The crisis in primary care: What does the future hold?
By Zoë Buhrmaster/Montana Fellow
Despite the data backing primary care as an effective way to fight chronic disease and lower health care costs, the field is under-resourced and overburdened, physicians said during an HJ26 session. Panelists pointed to the nation’s fee-for-service (FFS) system as a leading factor and shared possible solutions to growing the field, including relying upon often overlooked nurse practitioners.
An analysis of Medical Expenditure Panel Survey data from 2016 to 2022 shows that adults who regularly see a primary care physician are 20% less likely to have a hospitalization and 11% less likely to have an emergency department visit. For children, the impact is even higher, said Yalda Jabbarpour, M.D. Data from the same analyses shows kids are 50% less likely to have ambulatory care sensitive conditions and hospitalizations.
“Primary care is the backbone of the health care system, but the data that we found in the Medical Expenditure Panel Survey shows that only 5% of total health care expenditures actually goes to primary care,” Jabbarpour said.
She pointed to the FFS system, a transactional model for health care payments in the United States that reimburses physicians based on value unit codes. For primary care, which relies upon a continuity of care and developing a relationship with patients to better understand their specific needs, the FFS model fails to reimburse physicians for time that is not identifiable with a code.

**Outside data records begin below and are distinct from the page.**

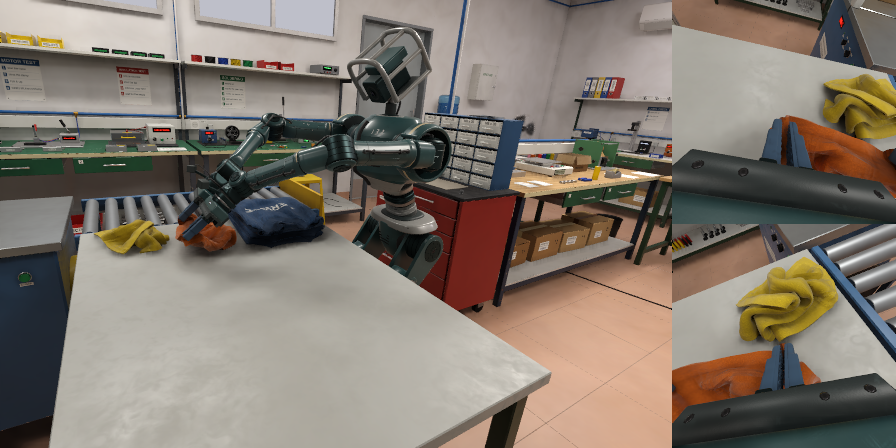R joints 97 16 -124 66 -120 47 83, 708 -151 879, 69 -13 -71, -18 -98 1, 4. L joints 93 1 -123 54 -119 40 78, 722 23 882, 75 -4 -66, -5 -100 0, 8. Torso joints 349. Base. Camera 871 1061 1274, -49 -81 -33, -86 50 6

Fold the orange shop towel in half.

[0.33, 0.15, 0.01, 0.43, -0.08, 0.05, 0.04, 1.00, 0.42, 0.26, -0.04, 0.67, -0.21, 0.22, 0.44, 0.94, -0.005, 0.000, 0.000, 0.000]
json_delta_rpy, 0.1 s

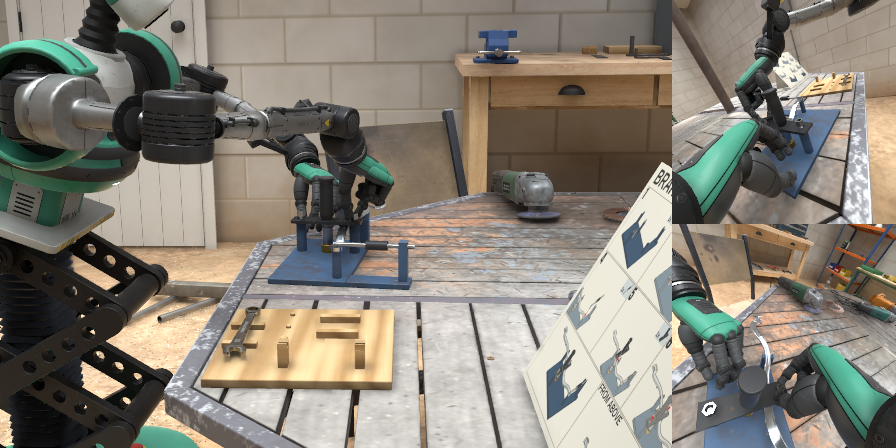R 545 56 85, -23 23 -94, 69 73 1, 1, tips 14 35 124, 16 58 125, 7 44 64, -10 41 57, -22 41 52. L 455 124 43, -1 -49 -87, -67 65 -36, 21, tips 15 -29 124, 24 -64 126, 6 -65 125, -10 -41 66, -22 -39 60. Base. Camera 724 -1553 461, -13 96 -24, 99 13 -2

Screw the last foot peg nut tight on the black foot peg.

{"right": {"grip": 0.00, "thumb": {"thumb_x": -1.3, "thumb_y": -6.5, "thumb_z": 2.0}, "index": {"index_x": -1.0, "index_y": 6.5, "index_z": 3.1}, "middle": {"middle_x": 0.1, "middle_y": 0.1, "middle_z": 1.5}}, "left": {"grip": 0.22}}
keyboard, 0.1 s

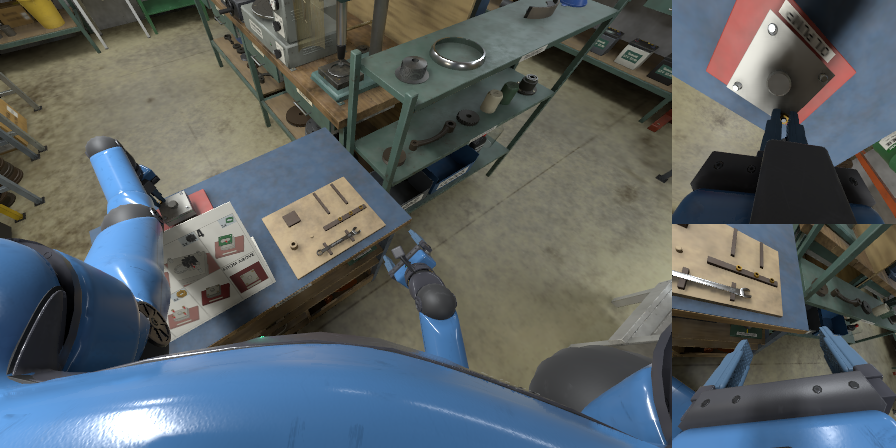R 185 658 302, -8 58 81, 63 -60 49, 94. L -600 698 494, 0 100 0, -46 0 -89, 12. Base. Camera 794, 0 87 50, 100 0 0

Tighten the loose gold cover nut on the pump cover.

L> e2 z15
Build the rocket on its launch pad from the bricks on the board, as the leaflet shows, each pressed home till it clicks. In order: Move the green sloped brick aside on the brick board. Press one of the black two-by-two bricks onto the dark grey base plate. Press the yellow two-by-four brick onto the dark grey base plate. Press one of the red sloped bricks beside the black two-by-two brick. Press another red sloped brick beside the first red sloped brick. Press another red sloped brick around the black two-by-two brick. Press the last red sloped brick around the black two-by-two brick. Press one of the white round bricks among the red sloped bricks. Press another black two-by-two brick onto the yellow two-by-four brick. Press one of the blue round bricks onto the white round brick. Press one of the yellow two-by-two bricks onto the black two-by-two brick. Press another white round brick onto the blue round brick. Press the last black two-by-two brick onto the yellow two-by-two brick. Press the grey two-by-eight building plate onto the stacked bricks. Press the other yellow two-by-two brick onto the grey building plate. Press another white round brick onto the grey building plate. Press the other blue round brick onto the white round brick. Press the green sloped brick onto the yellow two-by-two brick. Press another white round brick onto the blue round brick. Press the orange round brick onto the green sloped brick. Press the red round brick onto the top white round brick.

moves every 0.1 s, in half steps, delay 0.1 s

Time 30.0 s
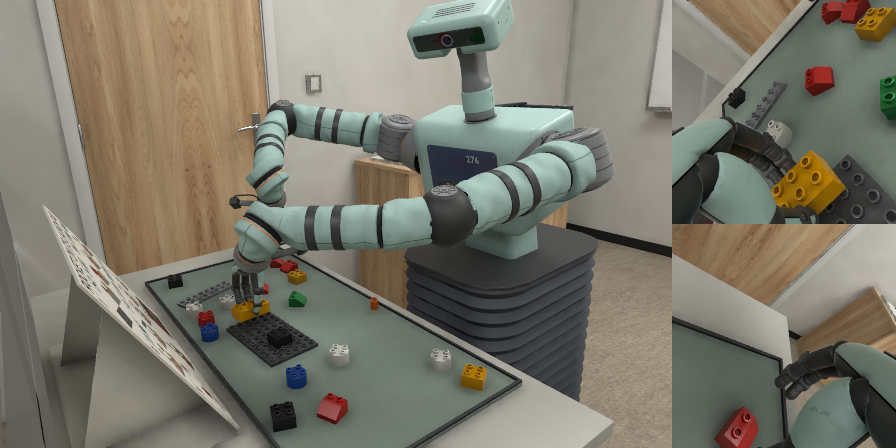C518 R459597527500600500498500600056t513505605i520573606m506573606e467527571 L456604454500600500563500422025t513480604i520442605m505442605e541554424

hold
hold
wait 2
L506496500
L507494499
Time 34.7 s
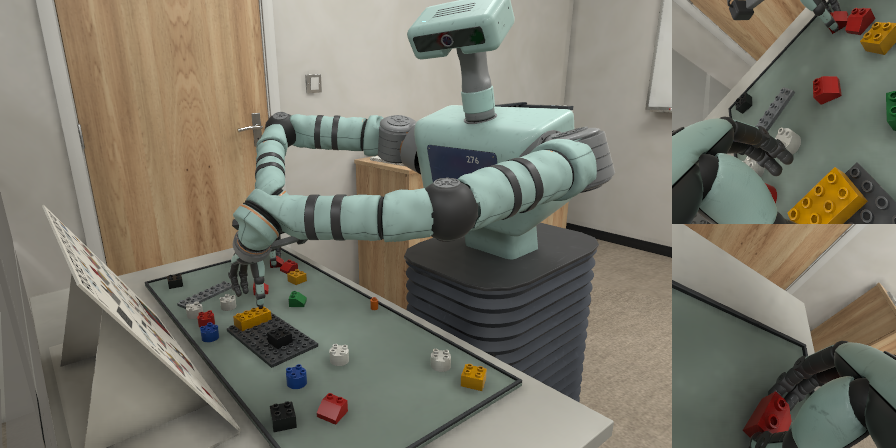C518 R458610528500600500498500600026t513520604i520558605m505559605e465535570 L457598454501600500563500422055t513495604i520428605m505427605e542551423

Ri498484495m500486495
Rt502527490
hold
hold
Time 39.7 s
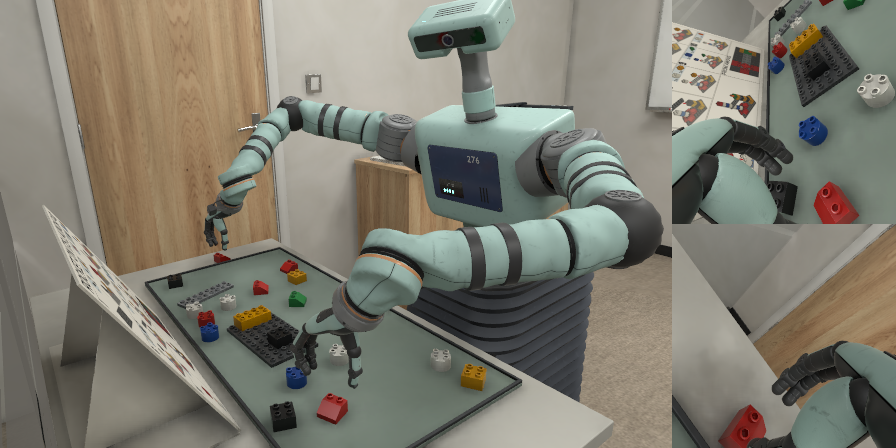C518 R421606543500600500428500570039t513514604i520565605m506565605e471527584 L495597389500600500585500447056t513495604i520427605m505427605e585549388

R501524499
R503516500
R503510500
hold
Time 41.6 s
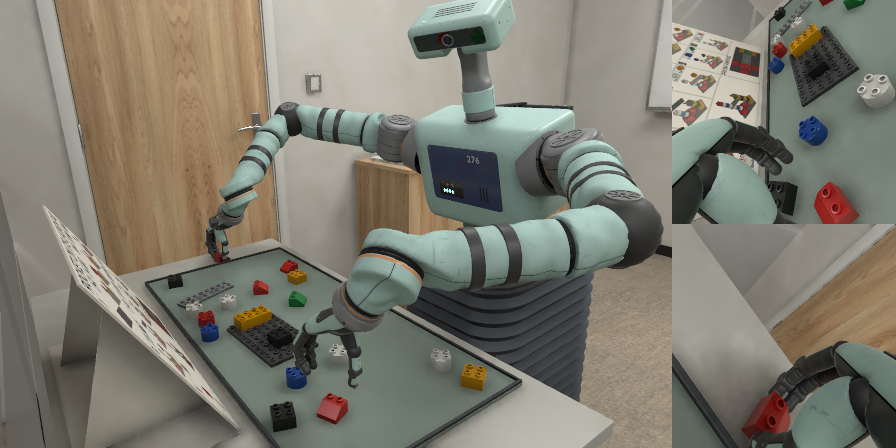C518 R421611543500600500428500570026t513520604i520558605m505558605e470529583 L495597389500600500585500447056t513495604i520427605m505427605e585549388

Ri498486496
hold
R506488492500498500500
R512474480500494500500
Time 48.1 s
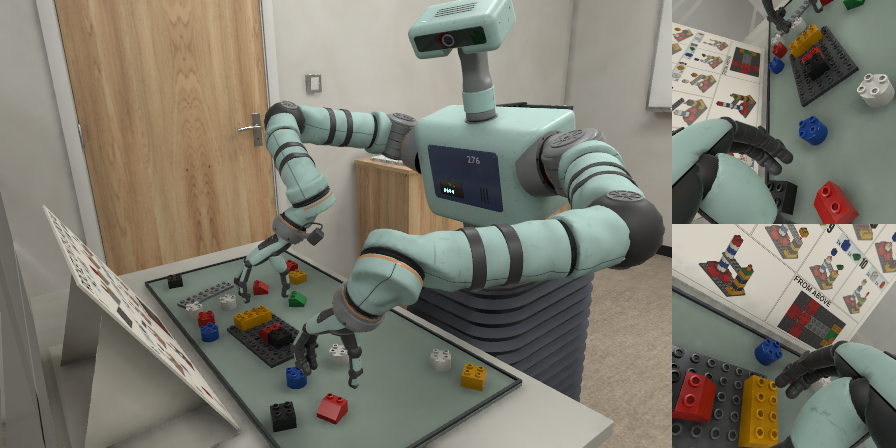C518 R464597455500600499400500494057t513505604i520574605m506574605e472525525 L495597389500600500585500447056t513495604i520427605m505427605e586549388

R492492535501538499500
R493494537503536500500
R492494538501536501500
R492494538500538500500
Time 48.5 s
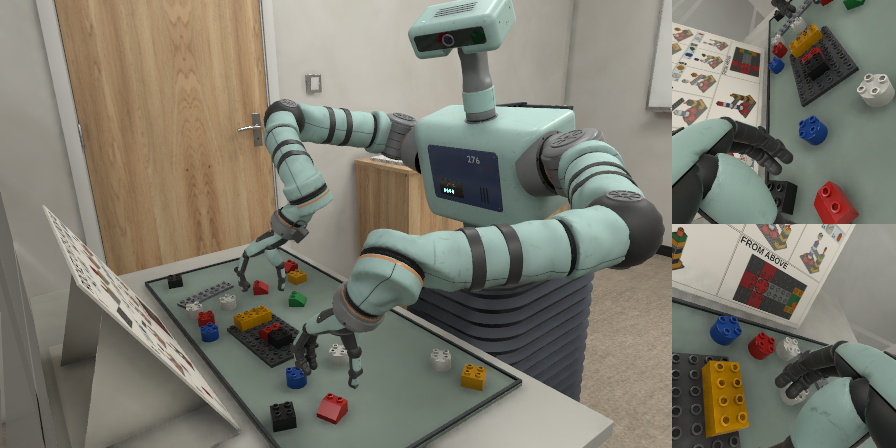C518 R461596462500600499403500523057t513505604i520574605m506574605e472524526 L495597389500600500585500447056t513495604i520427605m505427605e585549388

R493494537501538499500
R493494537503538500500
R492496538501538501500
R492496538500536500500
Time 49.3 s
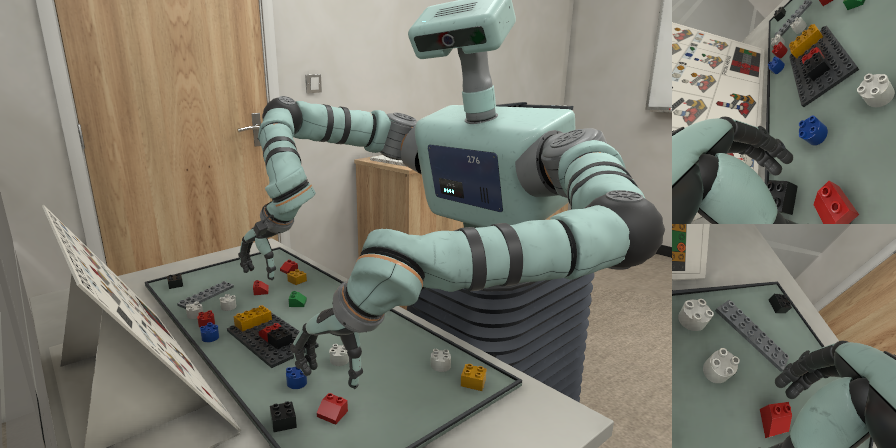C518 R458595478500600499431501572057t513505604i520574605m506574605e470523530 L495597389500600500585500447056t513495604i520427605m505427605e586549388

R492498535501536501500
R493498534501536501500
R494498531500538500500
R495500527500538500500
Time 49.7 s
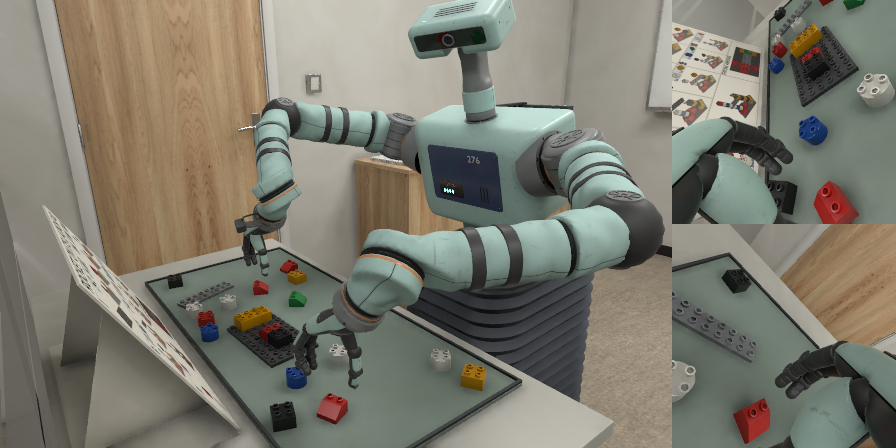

Overburdened physicians are subsequently often leaving the workforce, said Kate Schreck, M.D., noting that many doctors are moving to smaller direct care practices or working part time.
In Minneapolis, Schreck is working on building recruitment by exposing medical students to positive primary care experiences before they graduate. Well-resourced teams can look for alternative funding resources, she said. Practices can allow providers to create their own schedule to help reduce burnout, she added.
“Autonomy is a big one when we think about retention in the workforce,” Schreck said.
Both doctors said the payment model is in need of reform particularly for primary care reimbursement methods nationwide, something CMS has only recently begun to look into.
Jessica Horstmann, a nurse practitioner at a federally qualified health center, added that nurse practitioners are already boosting primary care access and are projected to continue the trend. Practitioners are one of the fastest growing professions in the United States and now make up 47% of all primary care clinicians, according to a study by the Milbank Memorial Fund.
“You’ll often hear that what nurse practitioners bring is filling gaps in care and filling gaps in the physician workforce,” Horstmann said. “I want to push back on that language. Nurse practitioners provide a complementary role that’s valuable in its own right and it intentionally operates under a different model. We’re not gap fillers, we are expanding access to care.”
Zoë Buhrmaster is a staff writer for the Flathead Beacon.